Le tourisme entre puissance et beauté de la nature
Aujourd'hui, le Vésuve est l'une des destinations d'excursion les plus remarquables d'Italie. La route qui serpente jusqu'à environ mille mètres d'altitude traverse un paysage tour à tour sauvage et fertile. Les derniers mètres jusqu'au bord du cratère se font à pied. Et ce chemin est bien plus qu'une simple montée : c'est une promenade à travers le temps géologique.
Plus on s'approche du sommet, plus on ressent les particularités de cette montagne : l'odeur de soufre qui flotte parfois dans l'air, le sol poussiéreux sous les pieds, le silence que ne viennent rompre que le vent et les voix étouffées des autres visiteurs. Le regard plongé dans le cratère, où l'on distingue la lave figée et, parfois, des fumerolles encore fumantes, procure une impression à la fois inquiétante et apaisante.
Depuis le sommet, le golfe de Naples s'ouvre comme un tableau sous le vaste ciel. On aperçoit Naples, qui pulse à son propre rythme, les îles de Capri et d' Ischia, et les lignes de côtesinueuses qui reflètent d'une manière singulière la lumière du Sud. Le Vésuve donne alors le sentiment de pénétrer dans un lieu bien plus grand que la vie humaine.
Le volcan, partie intégrante de l'âme napolitaine
Pour les habitants de Naples, le Vésuve n'est pas un mythe, mais une composante du quotidien. De nombreuses familles transmettent les récits de leurs grands-parents, qui ont vécu l'éruption de 1944 D'autres voient dans le volcan un symbole de force et de permanence. Ici, les gens ne vivent pas contre le Vésuve, mais avec lui. Sa présence va de soi, aussi familière que la mer ou l'odeur du café le matin.

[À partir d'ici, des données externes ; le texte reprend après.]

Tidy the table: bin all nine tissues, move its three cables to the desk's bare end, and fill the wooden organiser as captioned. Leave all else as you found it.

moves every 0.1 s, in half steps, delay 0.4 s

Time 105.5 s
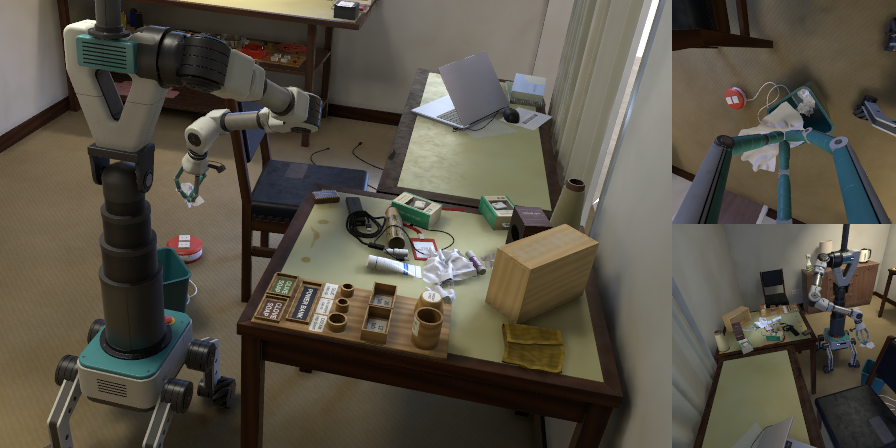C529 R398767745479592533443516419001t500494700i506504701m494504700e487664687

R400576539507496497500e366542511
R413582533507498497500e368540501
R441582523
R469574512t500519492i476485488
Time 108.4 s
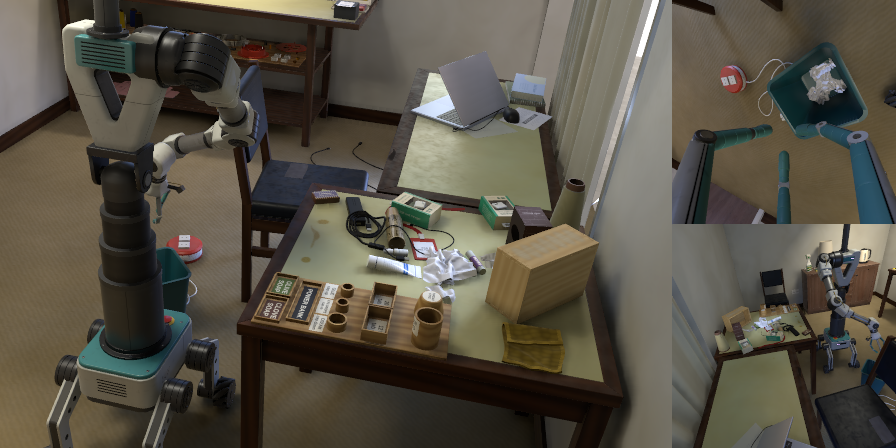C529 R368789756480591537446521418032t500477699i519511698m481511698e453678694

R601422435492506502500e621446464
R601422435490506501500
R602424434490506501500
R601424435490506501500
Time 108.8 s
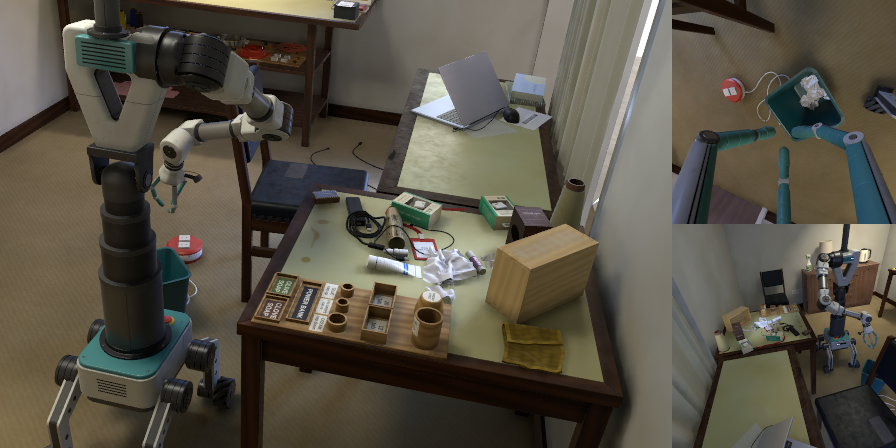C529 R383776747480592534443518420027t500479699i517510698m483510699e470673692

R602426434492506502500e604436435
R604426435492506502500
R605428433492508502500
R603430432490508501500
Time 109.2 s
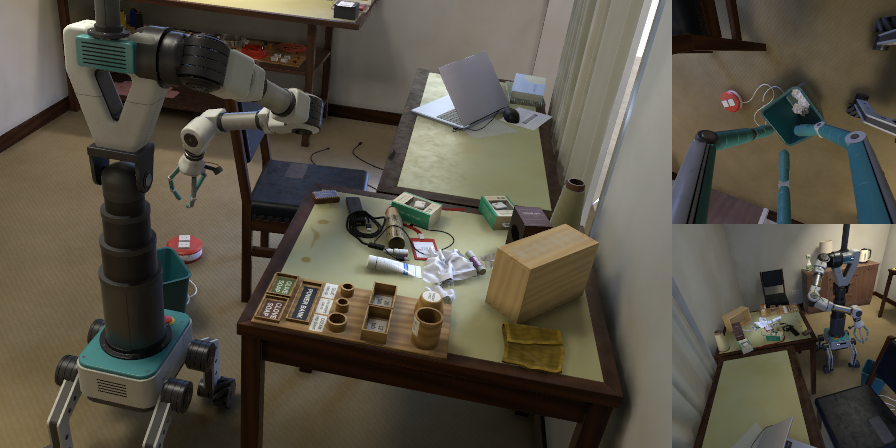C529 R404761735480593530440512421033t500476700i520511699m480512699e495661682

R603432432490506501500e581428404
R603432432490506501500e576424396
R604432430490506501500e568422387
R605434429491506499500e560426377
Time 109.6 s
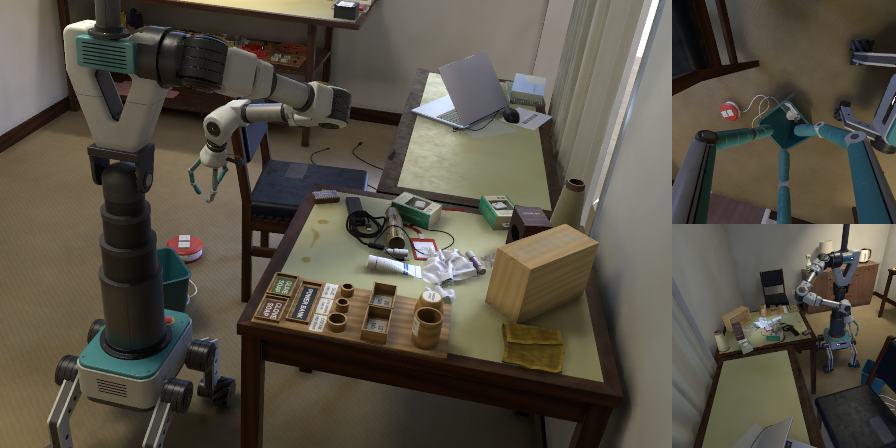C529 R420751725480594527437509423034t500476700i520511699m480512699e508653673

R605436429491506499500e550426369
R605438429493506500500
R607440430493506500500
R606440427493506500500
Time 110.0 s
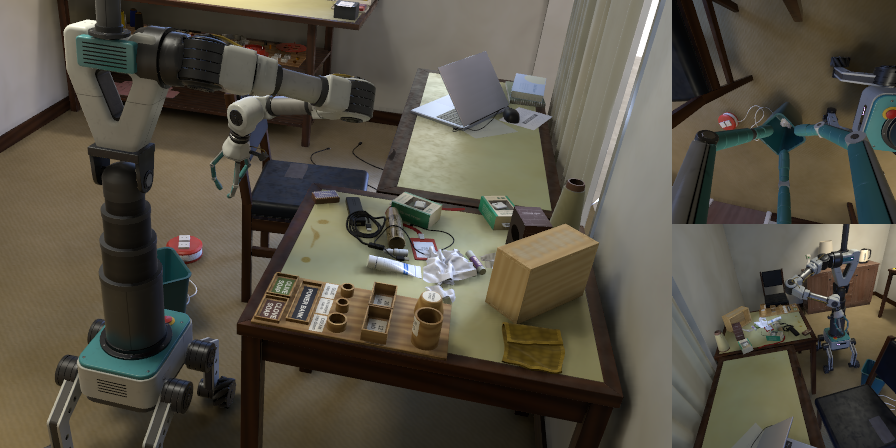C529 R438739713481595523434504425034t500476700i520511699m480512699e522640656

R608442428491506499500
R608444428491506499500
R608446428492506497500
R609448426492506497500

Cette relation entre l'être humain et la nature est peut-être ce que la région a de plus fascinant. Le Vésuve n'est pas un ennemi, mais un personnage à part entière de la ville. Un protagoniste discret dans le théâtre napolitain.
Un volcan qui ne se tait jamais vraiment
Même au repos aujourd'hui, l'histoire du Vésuve se perçoit partout dans la région : dans les musées qui exposent les vestiges de Pompéi et d'Herculanum, dans les vignes qui prospèrent sur les sols fertiles des anciennes coulées de lave , dans les conversations des habitants qui n'oublient jamais qu'ils vivent sous un géant endormi.
Le Vésuve est un chapitre vivant de l'histoire naturelle, un symbole culturel, un lieu de beauté et d'avertissement. Qui le visite ne rencontre pas seulement un volcan, mais un fragment de l'âme italienne : brute, contradictoire, profondément enracinée dans le passé et le présent. Une montagne qui fascine tout autant les Italiens que les voyageurs et qui, si grand que soit le respect qu'elle impose, ne cesse de susciter l'émerveillement.